Key responsibilities of an ML Engineer 📌
  • Model Deployment: Implementing and deploying machine learning models into production environments.
  • MLOps: Building and maintaining infrastructure for machine learning pipelines (data ingestion, model training, deployment, monitoring).
  • Scalability and Performance: Optimizing models and infrastructure for performance and scalability.
  • Data Engineering: Working with data pipelines to ensure data quality and availability.
  • Software Development: Writing production-level code for ML applications.
  • Monitoring and Maintenance: Monitoring model performance and maintaining ML systems.
  • Collaboration: Working closely with data scientists, software engineers, and other stakeholders.

Analyzing the Requirements:

Strengths:

  • Comprehensive Skill Set: The requirements cover a broad range of essential ML engineering skills, including Python, SQL, ML algorithms, GenAI, and cloud technologies.
  • Emphasis on GenAI: The focus on GenAI, especially prompt engineering and language modeling, reflects the growing importance of these technologies.
  • Production Focus: The requirement for experience owning a feature from concept to production highlights the emphasis on building production-ready systems.
  • Cloud Proficiency: The “Nice to Have” section emphasizes AWS skills, which are highly valuable in modern ML engineering.
  • Clear Communication: The emphasis on written and verbal communication is crucial for a remote and asynchronous work environment.
  • Good mixture of data science, and data engineering skills.
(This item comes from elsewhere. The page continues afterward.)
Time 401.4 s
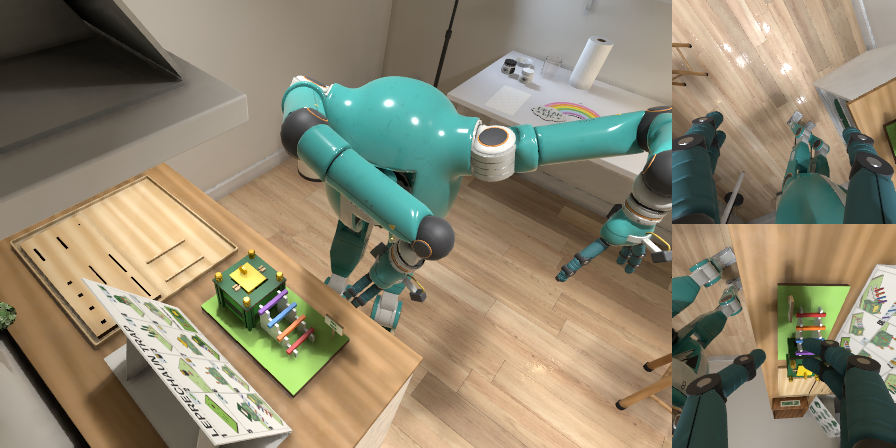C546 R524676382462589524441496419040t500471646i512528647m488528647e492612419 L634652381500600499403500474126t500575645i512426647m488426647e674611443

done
Potential Challenges/Considerations:

  • High Expectations: The “Advanced knowledge” and “Expertise” requirements suggest a senior-level role.
  • Broad Tech Stack: The range of technologies (TensorFlow, PyTorch, AWS services) might require a significant learning curve.
  • GenAI Specialization: The strong focus on GenAI might limit the scope of work to specific types of projects.
  • Healthcare/Insurance Background: While a “Nice to Have,” a background in these industries might be preferred, potentially narrowing the candidate pool.
  • Asyncronous work environment: Asyncronous work environments require very strong communication skills.